• 8/27/2007
  • New York, NY
  • Salynn Boyles
  • CBS News (www.cbsnews.com)Unlike most head and neck cancers, throat cancer rates in the United States have not dropped in recent years, and infection with the sexually transmitted infection human papilloma virus (HPV) may be the cause.

HPV is a virus that causes genital warts and most cervical cancers, but its transmission through oral sex has only recently been identified as a potential cause of throat cancer.

In a newly published analysis of head and neck cancer rates in the U.S., researchers from Houston’s M.D. Anderson Cancer Center found the incidence of throat cancer to be stagnant and even rising in some populations, defying a downward trend in other head and neck cancers linked more closely with smoking.

The findings underscore the importance of research aimed at determining if the newly available HPV vaccine is effective in males, researcher Erich Sturgis, M.D., MPH, tells WebMD.

“The vaccine has been shown to be almost 100% effective for preventing cervical infection,” he says. “We would encourage the medical community and [vaccine] industry to study its role in preventing this oral cancer.”

Tobacco use and drinking alcohol are by far the biggest risk factors for head and neck cancers. About 90% of patients with these malignancies either smoke or chew tobacco or have done so in the past, and up to 80% of oral cancer patients also drink a lot of alcohol, according to the American Cancer Society.

In their newly published analysis of head and neck cancer trends in the U.S., Sturgis and co-author Paul M. Cinciripini, M.D., showed that the decline in smoking has led to a decline in most head and neck cancers over the past two decades.

“These decreasing incidence rates trail by 10 to 15 years the declines in smoking prevalence, which began in the 1970s,” they wrote in the Oct. 1 issue of the journal Cancer.

The main exception to this trend has been throat cancer, more specifically defined as cancer of the oropharynx, which includes the tonsils, base of the tongue and soft palate, and side and back of the throat.

These cancers are rare, accounting for just 10,000 of the roughly 45,000 head and neck malignancies diagnosed each year in the U.S. But their incidence has remained steady, overall, Sturgis and Cinciripini write, and tongue cancer rates among young adults have increased.

They conclude that this is likely due to HPV infection, spread through oral sex.

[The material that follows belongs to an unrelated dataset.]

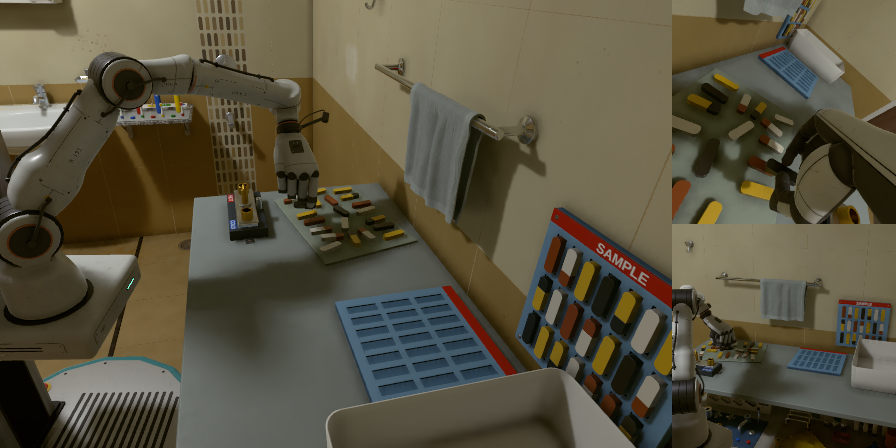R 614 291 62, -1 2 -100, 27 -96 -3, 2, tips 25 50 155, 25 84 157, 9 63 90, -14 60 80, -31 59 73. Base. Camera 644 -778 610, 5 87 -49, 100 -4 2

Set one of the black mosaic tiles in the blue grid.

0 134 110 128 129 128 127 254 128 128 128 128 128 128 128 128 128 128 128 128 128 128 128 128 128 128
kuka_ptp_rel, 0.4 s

Sturgis tells WebMD that over the last five years, 35% of the throat cancer patients treated at M.D. Anderson Cancer Center had no history of smoking and that close to 90% of patients who had never smoked showed evidence of oral infection with HPV.

In the conclusion of their analysis, the researchers write that vaccinating only females against HPV, which is currently the policy in the U.S., could result in a missed opportunity to prevent throat cancers.

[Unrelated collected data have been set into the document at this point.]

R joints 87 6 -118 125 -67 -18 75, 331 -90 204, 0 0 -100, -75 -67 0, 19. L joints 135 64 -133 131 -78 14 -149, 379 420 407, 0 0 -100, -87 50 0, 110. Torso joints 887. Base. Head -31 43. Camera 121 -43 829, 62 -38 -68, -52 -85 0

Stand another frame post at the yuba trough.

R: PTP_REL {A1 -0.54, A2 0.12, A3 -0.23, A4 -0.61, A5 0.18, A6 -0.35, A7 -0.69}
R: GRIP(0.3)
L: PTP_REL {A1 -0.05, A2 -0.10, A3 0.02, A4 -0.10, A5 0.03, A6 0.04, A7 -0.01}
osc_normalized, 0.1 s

The HPV vaccine is being offered to males in Australia, Mexico, and some other countries, but there is, as yet, no clinical proof that it works to prevent HPV infection in men, says Debbie Saslow, PhD, of the American Cancer Society.

In the U.S. the vaccine, marketed as Gardasil by Merck & Co., is recommended for 11- to 12- year-old girls, and for women up to age 26 who have not received it.

Studies are under way to determine if the vaccine protects boys against genital HPV infection.

“The HPV vaccine is very effective protection against cervical cancer, and there is a good chance that it will reduce the incidence of other types of HPV-promoted cancers as well,” Saslow tells WebMD. “But we have no data to confirm that, and we won’t have any in the near future.”